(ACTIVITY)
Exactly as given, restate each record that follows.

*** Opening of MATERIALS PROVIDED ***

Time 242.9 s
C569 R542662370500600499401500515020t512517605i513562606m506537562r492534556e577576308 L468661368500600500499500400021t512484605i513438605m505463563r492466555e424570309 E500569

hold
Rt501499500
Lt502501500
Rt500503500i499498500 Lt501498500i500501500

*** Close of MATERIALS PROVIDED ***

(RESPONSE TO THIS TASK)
Time 242.9 s
C569 R542662370500600499401500515020t512517605i513562606m506537562r492534556e577576308 L468661368500600500499500400021t512484605i513438605m505463563r492466555e424570309 E500569

hold
Rt501499500
Lt502501500
Rt500503500i499498500 Lt501498500i500501500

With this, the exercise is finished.